AI Roundup 093: Diminishing returns

November 15, 2024.

Nov 15, 2024

∙ Paid

Diminishing returns: Training

OpenAI, Google, and Anthropic are discovering that bigger isn't always better, as their latest AI models fall short of expectations despite massive investments in training.

The big picture:

Foundation models are hitting roadblocks with OpenAI's Orion, Google's Gemini, and Anthropic's Claude 3.5 Opus all experiencing disappointing results relative to their costs.
The main challenge seems to be a lack of high-quality training data, but the industry’s massive hype has painted it into a corner, as "10x more GPUs" doesn't mean "a 10x better product."
For what it's worth, new approaches do seem necessary - whether that's something like OpenAI's o1, or a non-transformer architecture entirely.

Elsewhere in OpenAI:

OpenAI has made the ChatGPT desktop app for Windows available to all users, while the macOS version can now read code from some developer-focused apps.
Sources say the company plans to launch a new AI agent, codenamed Operator, which can use a computer to take actions on a person's behalf.
A policy blueprint suggests the US and its neighbors should form a "North American Compact for AI" to compete with China in talent, financing, and more.
And OpenAI's new "Student's Guide to Writing with ChatGPT".

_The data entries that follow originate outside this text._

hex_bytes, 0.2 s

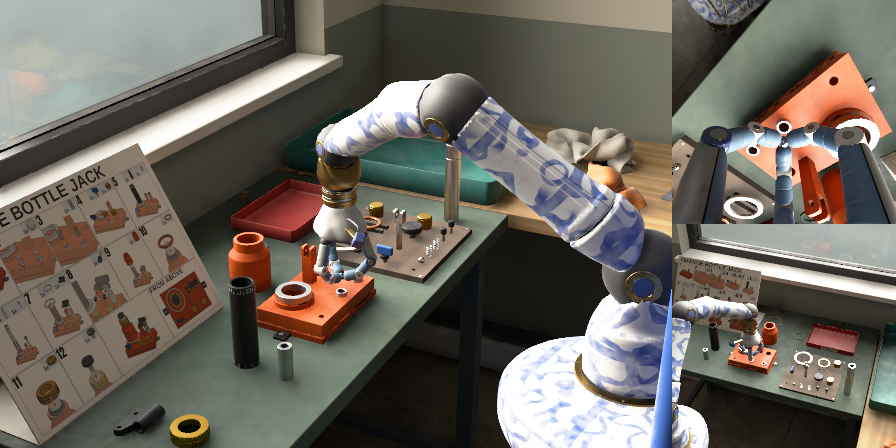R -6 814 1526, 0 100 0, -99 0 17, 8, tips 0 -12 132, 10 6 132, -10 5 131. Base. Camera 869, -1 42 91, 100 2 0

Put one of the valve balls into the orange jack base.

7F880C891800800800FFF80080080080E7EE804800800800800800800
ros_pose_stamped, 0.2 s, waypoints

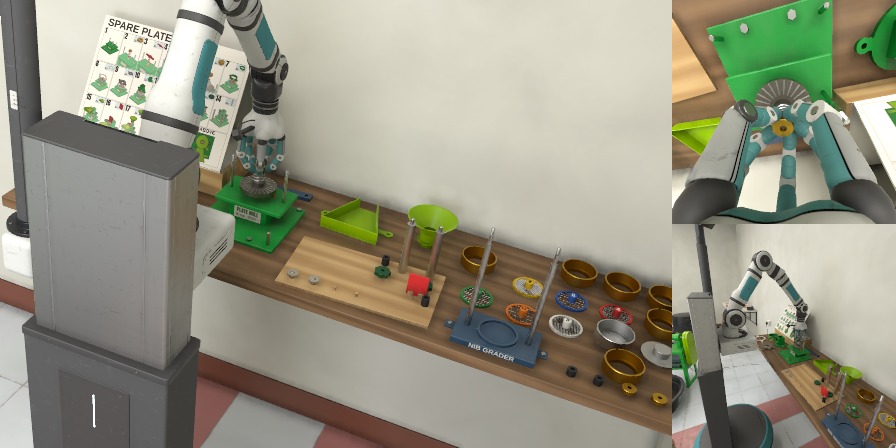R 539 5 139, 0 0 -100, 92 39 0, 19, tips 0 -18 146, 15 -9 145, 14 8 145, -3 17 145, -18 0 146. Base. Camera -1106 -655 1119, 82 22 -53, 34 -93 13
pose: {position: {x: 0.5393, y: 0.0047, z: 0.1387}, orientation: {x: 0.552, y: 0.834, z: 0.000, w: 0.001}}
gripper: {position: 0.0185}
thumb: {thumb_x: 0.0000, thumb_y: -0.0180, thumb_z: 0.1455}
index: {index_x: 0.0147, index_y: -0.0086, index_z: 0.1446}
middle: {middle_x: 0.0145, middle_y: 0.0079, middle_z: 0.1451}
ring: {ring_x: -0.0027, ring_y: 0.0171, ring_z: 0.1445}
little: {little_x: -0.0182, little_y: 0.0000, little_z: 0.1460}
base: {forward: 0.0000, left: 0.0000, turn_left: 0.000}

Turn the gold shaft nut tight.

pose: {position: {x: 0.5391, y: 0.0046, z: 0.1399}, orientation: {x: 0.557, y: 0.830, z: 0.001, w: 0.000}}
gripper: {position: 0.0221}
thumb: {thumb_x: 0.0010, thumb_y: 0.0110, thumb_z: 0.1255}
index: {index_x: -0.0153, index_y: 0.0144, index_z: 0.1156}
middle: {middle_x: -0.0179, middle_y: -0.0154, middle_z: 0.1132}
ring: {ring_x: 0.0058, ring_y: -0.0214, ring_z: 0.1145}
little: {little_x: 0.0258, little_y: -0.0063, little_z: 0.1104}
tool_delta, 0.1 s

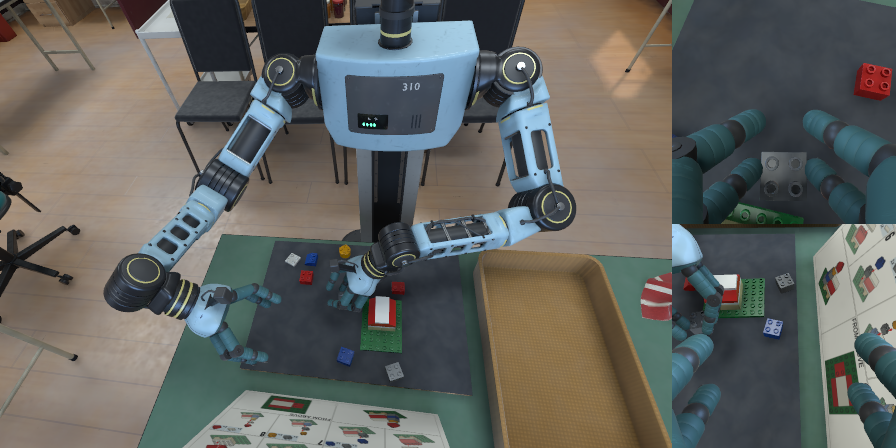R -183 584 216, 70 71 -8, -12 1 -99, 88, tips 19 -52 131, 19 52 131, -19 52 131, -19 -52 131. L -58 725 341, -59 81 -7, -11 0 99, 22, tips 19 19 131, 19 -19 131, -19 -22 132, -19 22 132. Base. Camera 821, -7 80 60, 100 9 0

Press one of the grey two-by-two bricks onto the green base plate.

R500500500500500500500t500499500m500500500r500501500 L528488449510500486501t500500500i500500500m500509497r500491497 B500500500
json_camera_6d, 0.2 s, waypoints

Diminishing returns: Benchmarks

AI companies are also developing new internal benchmarks, as existing public benchmarks are quickly becoming obsolete.

Why it matters:

New AI models consistently score above 90% on public benchmarks, making them less useful for distinguishing models by performance. These new internal benchmarks, however, are raising concerns about transparency and comparability.
While new public benchmarks like SWE-bench Verified and FrontierMath are emerging, the lack of standardized testing makes it increasingly difficult for businesses and consumers to make meaningful comparisons between different AI models.
As we shift from chatbots to agents, we'll need even more complex evaluation systems: things like sandbox environments or multi-stage problem-solving scenarios instead of simple multiple-choice questions.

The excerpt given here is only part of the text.